Líder parlamentar Nuno Magalhães diz que os dados sobre o Orçamento do Estado para 2017 apresentados por Mário Centeno na reunião com o CDS mostram que “a palavra dada não é palavra honrada” pelo Governo

Filipe Santos Costa

Filipe Santos Costa

Jornalista da secção Política

"Será um Orçamento que mantém a austeridade, haverá um aumento de impostos indiretos, não dará confiança ao investimento e trará uma nova revisão do cenário macro económico". Este foi o resumo que o CDS fez sobre o Orçamento do Estado para 2017 no final da reunião com o Ministro Mário Centeno, na Assembleia da República.

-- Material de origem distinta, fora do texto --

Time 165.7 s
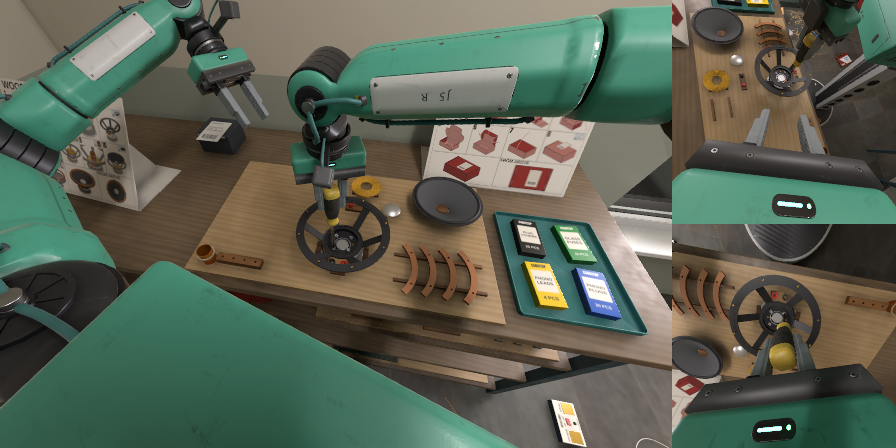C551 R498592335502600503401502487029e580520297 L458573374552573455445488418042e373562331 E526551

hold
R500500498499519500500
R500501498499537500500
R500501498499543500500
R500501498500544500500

Nuno Magalhães, líder parlamentar do partido, reiterou que o CDS "é muito crítico deste OE, quer quanto ao processo, quer quanto às opções" finais do documento, apontando baterias ao 'leilão' de propostas que estará a ser feito entre o Governo, o BE e o PCP para viabiliar o documento.

E acusou o Governo de não honrar os compromissos que tinha assumido, nomeadamente em questões como a devolução da sobretaxa já em janeiro de 2017, o não aumento de impostos e o cumprimento das metas orçamentais que tinha traçado.

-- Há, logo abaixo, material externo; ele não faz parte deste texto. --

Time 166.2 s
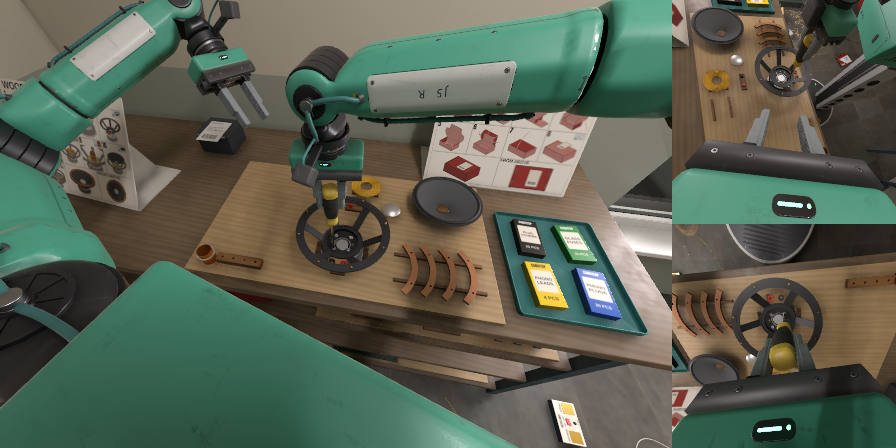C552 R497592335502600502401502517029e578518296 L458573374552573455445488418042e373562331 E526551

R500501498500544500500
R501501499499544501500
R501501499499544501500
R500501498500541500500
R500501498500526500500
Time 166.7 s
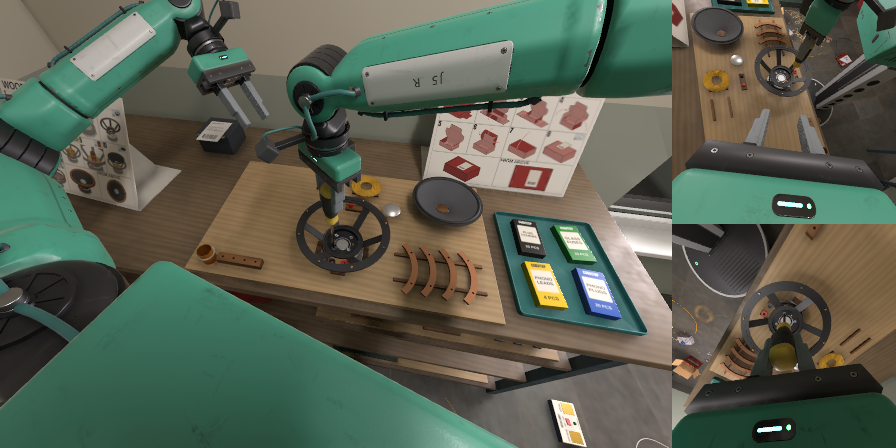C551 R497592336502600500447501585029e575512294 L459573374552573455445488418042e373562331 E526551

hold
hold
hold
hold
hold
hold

"Vamos ter uma nova revisão do cenário macro económico. Mas fizemos várias perguntas sobre isso e a resposta foi sempre vaga. Infelizmente não ficámos a saber qual será esse quadro, mas não foi por falta de tentativa", lamentou Nuno Magalhães.

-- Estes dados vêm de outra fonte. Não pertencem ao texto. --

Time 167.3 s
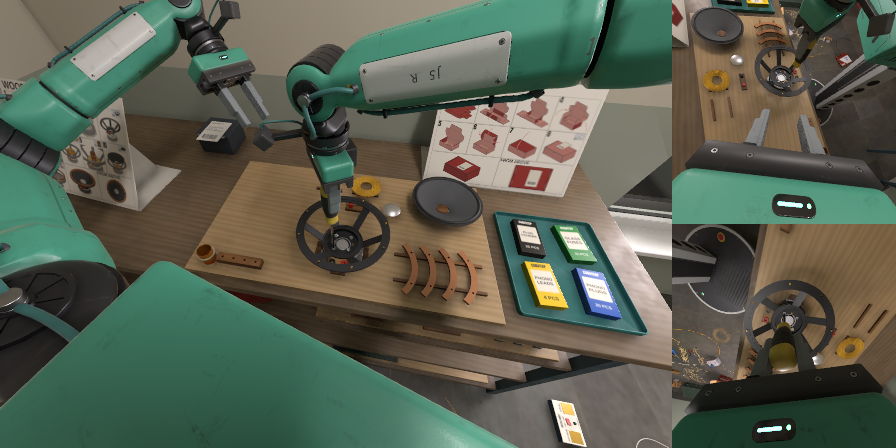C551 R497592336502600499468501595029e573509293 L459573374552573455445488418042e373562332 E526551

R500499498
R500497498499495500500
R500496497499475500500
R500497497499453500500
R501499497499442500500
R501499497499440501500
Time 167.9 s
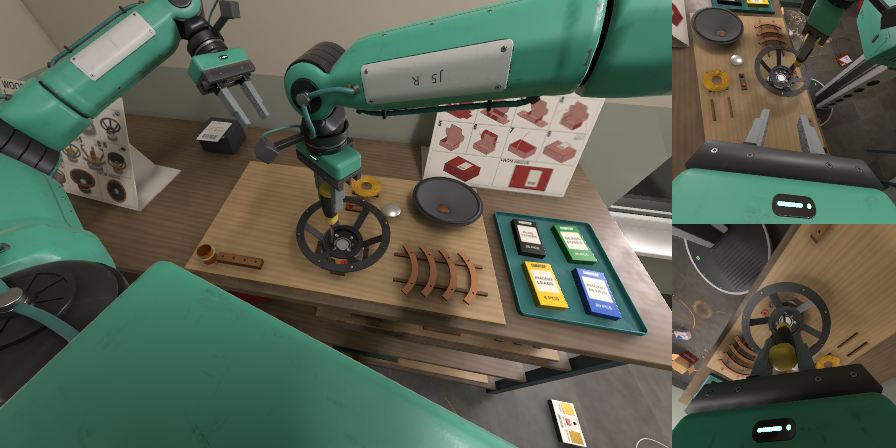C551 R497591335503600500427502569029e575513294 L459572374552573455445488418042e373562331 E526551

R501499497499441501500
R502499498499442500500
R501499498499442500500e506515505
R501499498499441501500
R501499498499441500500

O Governo está a ouvir hoje no Parlamento todos os partidos com assento parlamentar para apresentar e discutir as linhas gerais do Orçamento do Estado para 2017, fazendo-se representar nestes encontros pelo Ministro das Finanças, Mário Centeno, e pelo secretário do Estado dos Assuntos Parlamentares, Pedro Nuno Santos.. A proposta do Governo deverá ser amanhã aprovada em Conselho de Ministros e entregue depois formalmente na Assembleia da República na sexta-feira.